La diferencia entre un buen hombre y un santo

(Rob Marco en Crisis Magazine)-Hace unos años , el padre de mi amigo murió. Estuvo felizmente casado durante 54 años con su esposa y mejor amiga, y tuvieron seis hijos juntos.

Fue un feligrés activo en la parroquia de San Roberto Bellarmine durante 42 años, sirviendo en el consejo parroquial y en el equipo de Pre-Cana. Organizó el viaje en autobús de la Marcha por la Vida de la parroquia a Washington, DC, con su esposa, y sirvió como lector, ministro extraordinario y monaguillo entre semana. Era un hombre bueno y completamente católico.

Debería bastar con ser un buen hombre en esta vida. Cuando entro en mi iglesia católica local los lunes, cuando exponen el Santísimo Sacramento, estoy entre otras veinte personas que rezan el rosario y adoran al Señor. No se me escapa que soy uno de los únicos que no tiene canas.

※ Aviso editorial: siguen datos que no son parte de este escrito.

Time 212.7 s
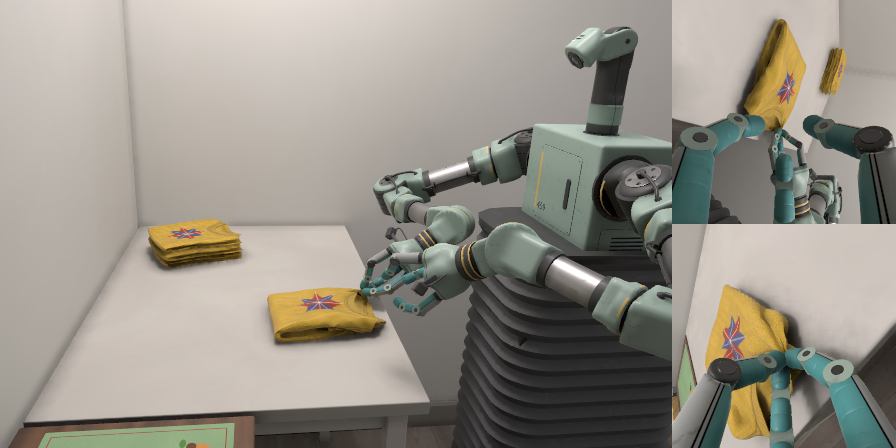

¿Con qué fundamento se podría criticar semejante escena? Se trata de personas activas en su parroquia, que buscan activamente el silencio con nuestro Señor, que rinden homenaje a Nuestra Señora. No conozco el estado de sus corazones, obviamente, pero me atrevería a decir que la mayoría no son víctimas de la esclavitud del pecado mortal de manera habitual y que están en estado de gracia. Estas son cosas buenas.

También podría ser que estén en una edad y en una generación en la que la Iglesia y la comunidad van de la mano. Si yo fuera un jubilado con una gran cantidad de tiempo libre en mi agenda, ¿no querría dedicarlo a algo programado y significativo, como ir a misa todos los días y luego ponerme al día con otras personas de mi edad? Es algo que hacer y también algo bueno.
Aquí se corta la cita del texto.